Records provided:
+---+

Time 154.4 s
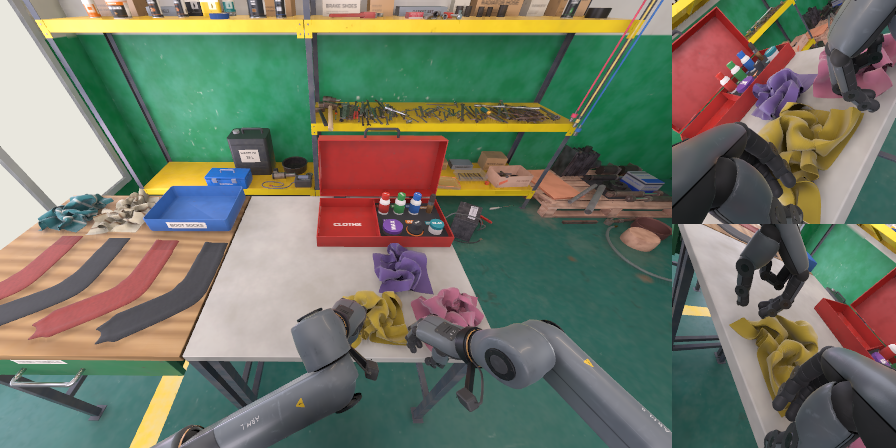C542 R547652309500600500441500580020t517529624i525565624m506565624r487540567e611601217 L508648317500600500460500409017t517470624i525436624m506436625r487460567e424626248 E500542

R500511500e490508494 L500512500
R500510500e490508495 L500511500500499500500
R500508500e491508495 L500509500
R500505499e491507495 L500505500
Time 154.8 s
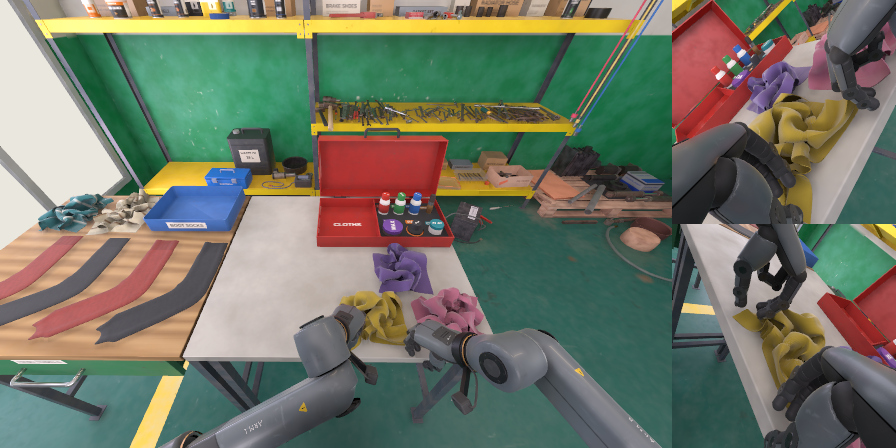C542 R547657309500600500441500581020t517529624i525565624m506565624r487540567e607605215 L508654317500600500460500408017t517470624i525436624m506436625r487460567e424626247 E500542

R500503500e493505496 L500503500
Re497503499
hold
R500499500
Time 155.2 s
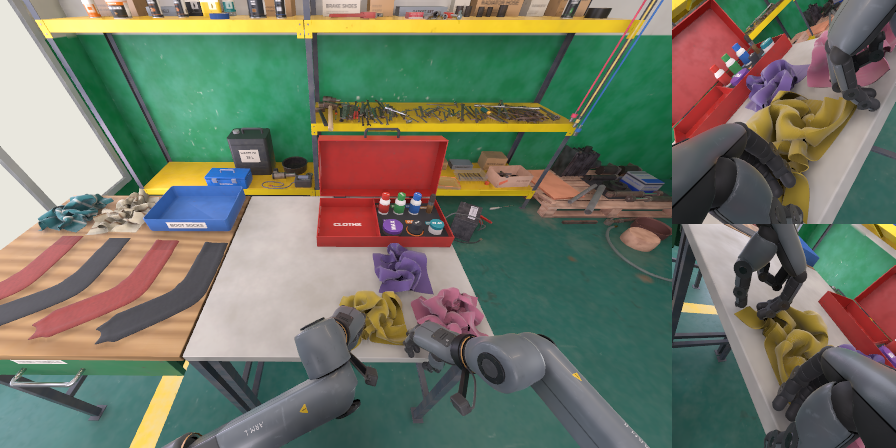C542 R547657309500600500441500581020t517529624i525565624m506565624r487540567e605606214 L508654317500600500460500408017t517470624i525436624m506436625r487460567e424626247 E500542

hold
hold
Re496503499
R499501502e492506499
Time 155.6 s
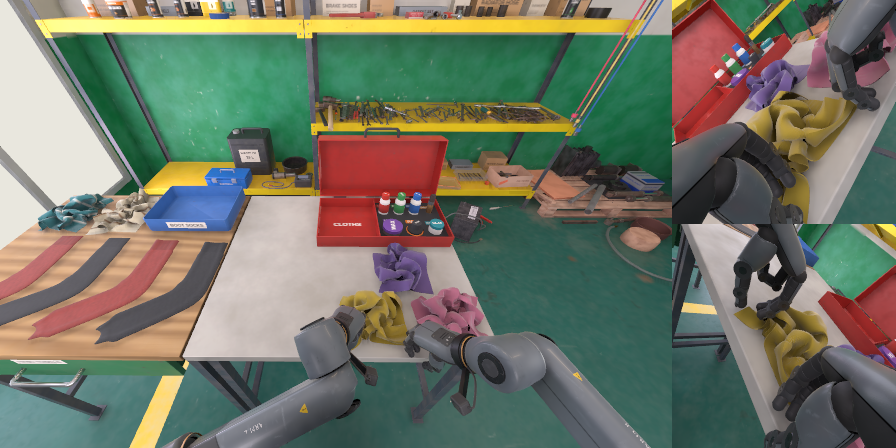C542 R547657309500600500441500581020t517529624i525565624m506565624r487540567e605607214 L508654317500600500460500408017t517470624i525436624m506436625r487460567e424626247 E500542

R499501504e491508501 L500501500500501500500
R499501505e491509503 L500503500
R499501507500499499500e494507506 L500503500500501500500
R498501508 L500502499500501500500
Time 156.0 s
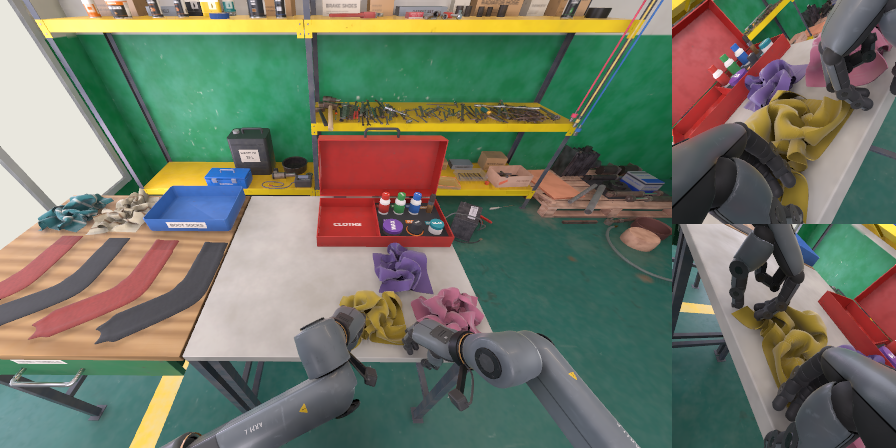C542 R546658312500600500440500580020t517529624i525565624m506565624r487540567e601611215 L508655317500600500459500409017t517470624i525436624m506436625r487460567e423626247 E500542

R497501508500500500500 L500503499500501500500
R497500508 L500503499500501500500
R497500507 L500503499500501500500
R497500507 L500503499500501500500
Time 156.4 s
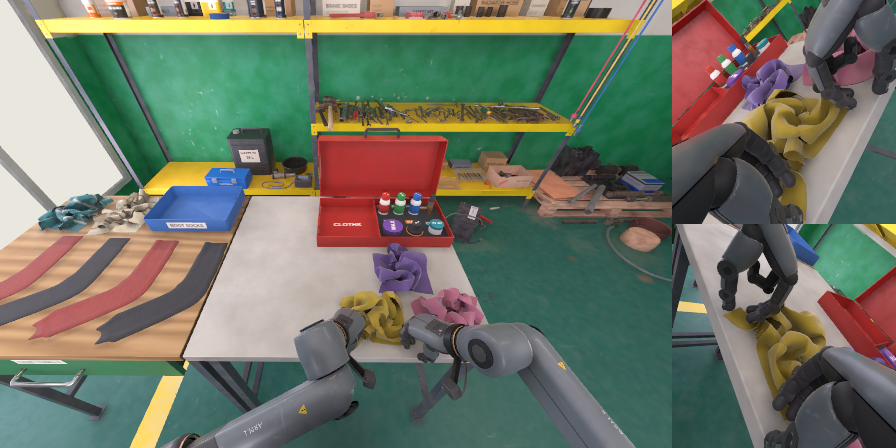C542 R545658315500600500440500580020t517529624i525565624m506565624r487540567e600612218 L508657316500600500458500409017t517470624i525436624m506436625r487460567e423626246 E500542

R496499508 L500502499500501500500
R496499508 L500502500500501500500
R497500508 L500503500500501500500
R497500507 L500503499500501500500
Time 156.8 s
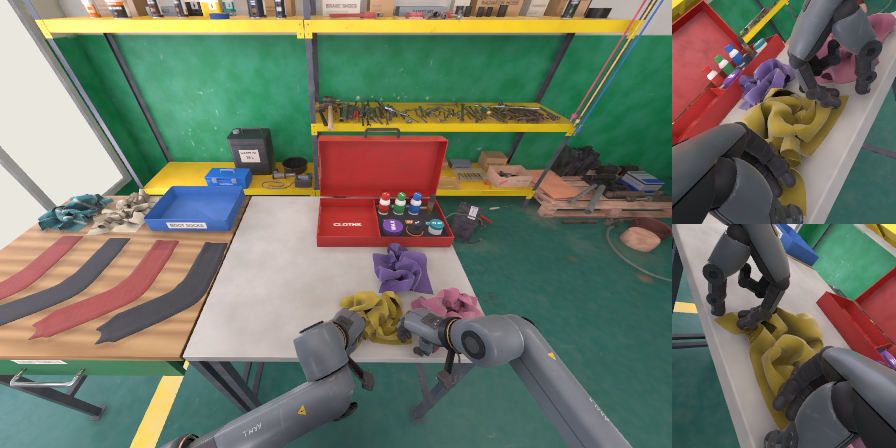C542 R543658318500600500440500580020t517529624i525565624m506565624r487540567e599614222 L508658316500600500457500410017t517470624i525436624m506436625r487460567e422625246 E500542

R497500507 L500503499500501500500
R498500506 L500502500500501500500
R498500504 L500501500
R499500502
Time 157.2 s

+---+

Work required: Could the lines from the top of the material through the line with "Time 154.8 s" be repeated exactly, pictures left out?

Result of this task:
Time 154.4 s
C542 R547652309500600500441500580020t517529624i525565624m506565624r487540567e611601217 L508648317500600500460500409017t517470624i525436624m506436625r487460567e424626248 E500542

R500511500e490508494 L500512500
R500510500e490508495 L500511500500499500500
R500508500e491508495 L500509500
R500505499e491507495 L500505500
Time 154.8 s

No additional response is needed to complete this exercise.